Cheat sheet

Corporate Data Breaches — Cheat Sheet

645 U.S. corporate data breaches, 29,000+ 10-K filings, and what changes in the language of an annual report once a company has been hacked. Bachelor's thesis at Universidad Carlos III (9.75/10, INNCYBER award).

Read the full thesisUpdated June 2026
1

The question

After a public company is hacked, how does the language of its annual report change — and does that change carry information about future performance?

  • Companies signal calm to markets.
  • Disclosure rules force them to mention the breach.
  • They have an incentive to mention it in the softest possible language.

The hypothesis: language reveals what the numbers hide.

2

The data

  • 645 confirmed U.S. corporate data breaches between 2005 and 2019.
  • 29,000+ 10-K annual reports filed with the SEC over the same window (matched on CIK).
  • Breach data: Privacy Rights Clearinghouse + manual cross-references.
  • 10-K texts: SEC EDGAR full-text downloads.

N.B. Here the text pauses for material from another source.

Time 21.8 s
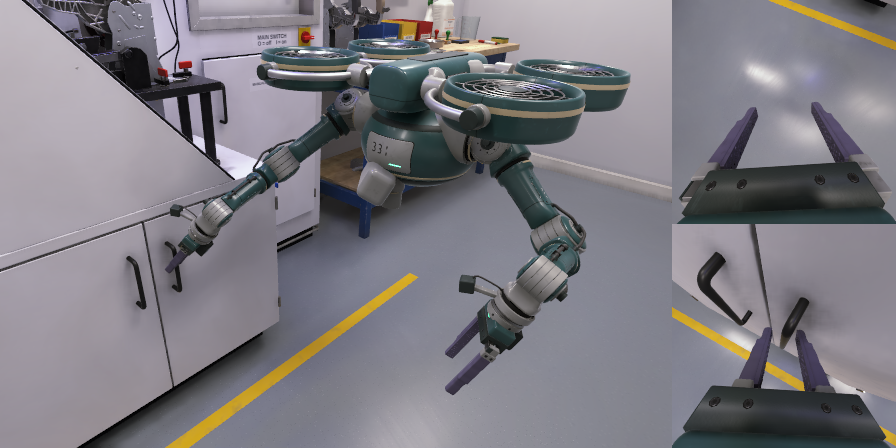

Sampling design: each breached firm gets a matched control firm — same sector, similar size, no recorded breach in the window.

3

Linguistic features

Standard finance-NLP measures from the Loughran–McDonald financial-tone dictionaries:

MeasureCaptures
Positive / negative toneOptimism vs pessimism vocabulary.
Uncertainty"Maybe", "approximately", "uncertain"...
LitigiousLegal-defensive vocabulary.
Modal-weak"Could", "might", "perhaps".
Modal-strong"Must", "will", "definitely".
Document lengthTotal words. Longer = more obfuscation per some lit.

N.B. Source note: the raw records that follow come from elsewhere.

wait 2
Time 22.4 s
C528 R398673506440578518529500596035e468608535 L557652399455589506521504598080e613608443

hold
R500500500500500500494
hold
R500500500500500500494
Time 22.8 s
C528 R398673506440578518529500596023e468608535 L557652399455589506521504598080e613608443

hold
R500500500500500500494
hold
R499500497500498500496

Each year-firm filing → a vector of these scores.

4

The methodology

A difference-in-differences design:

  • Pre-period: filings before the breach.
  • Post-period: filings after the breach.
  • Treated group: breached firms.
  • Control group: matched non-breached firms.

Difference in language change (post − pre) between treated and control = the causal effect of the breach on tone, controlling for time trends and industry shifts.

Then a second regression: does abnormal positive tone predict future ROA / stock returns?

5

The headline findings

After a breach, treated firms' 10-Ks:

  • More positive tone (+ significantly).
  • Less uncertainty language.
  • Longer documents overall.
  • More litigious language (this is forced — they have to disclose lawsuits).

Consistent with strategic obfuscation — drowning the bad news in softer, longer prose.

The kicker: abnormally positive tone predicts worse future earnings. The language contains information the numbers don't yet show.

6

What I learned

  • Match-and-difference designs are how you get causal claims from observational financial data.
  • Loughran–McDonald is the right dictionary for finance — general-purpose sentiment (VADER, etc.) underperforms.
  • Document length is a feature, not a control. Long 10-Ks correlate with bad outcomes.
  • Awards opened doors — INNCYBER Innovation Award 2019 + 2020. The methodology mattered more than the headline.